PDF instructions in plain words
Use page range. Example: start with pages 1 to 5. Then do pages 6 to 10. This prevents the browser from freezing.
That means the PDF looks like a document but the computer sees it like a photograph. You may need OCR. OCR means the computer tries to read words from an image.
Glossary in plain words
The glossary is a protected word list. Some words should not be changed because they are agency names, laws, rule numbers, legal terms, wetland terms, or property terms.
DERM should stay DERM. Rule 62-340 should stay Rule 62-340. Chapter 24 should stay Chapter 24. Hydric soils, wetland hydrology, agricultural classification, and cease and desist should remain recognizable.

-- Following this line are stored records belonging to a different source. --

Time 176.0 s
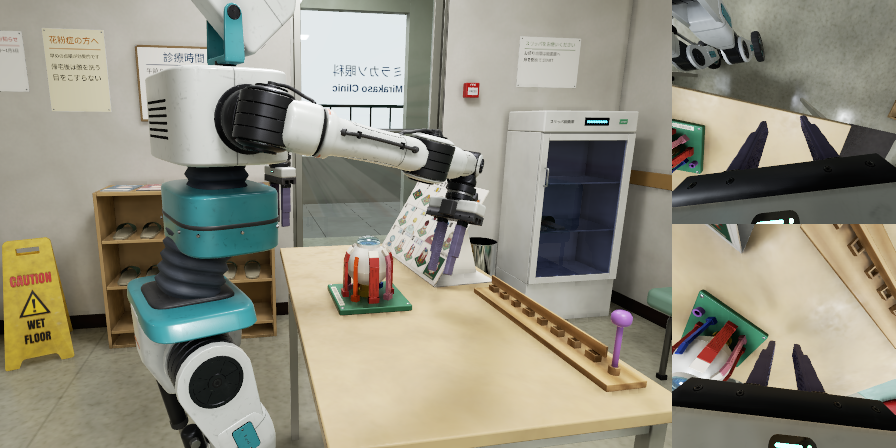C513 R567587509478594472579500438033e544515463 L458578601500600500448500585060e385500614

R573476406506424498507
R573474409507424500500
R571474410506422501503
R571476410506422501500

Keep glossary protection on when translating government notices, DERM documents, wetland reports, administrative hearing papers, public records requests, farm documents, and property-rights material.
If the page slows down or freezes
- Use smaller files.
- For PDFs, use only a few pages at a time.
- Keep Low-Power Mode on.
- Click Stop Processing if something is taking too long.
- Reload the page if needed.
- Do not paste an entire massive website unless necessary.
Simple safety rule
Never throw away the original. The translation is only a helper copy. Keep the original English, Spanish, Creole, or agency document. If the matter involves land, enforcement, wetlands, permits, taxes, hearings, deadlines, or rights, verify everything before acting.
Best everyday use
- Use Data Entry for short messages.
- Use Upload File for documents.
- Use page ranges for big PDFs.
- Keep glossary protection on.
- Choose the language at the top.
- Copy or download the result.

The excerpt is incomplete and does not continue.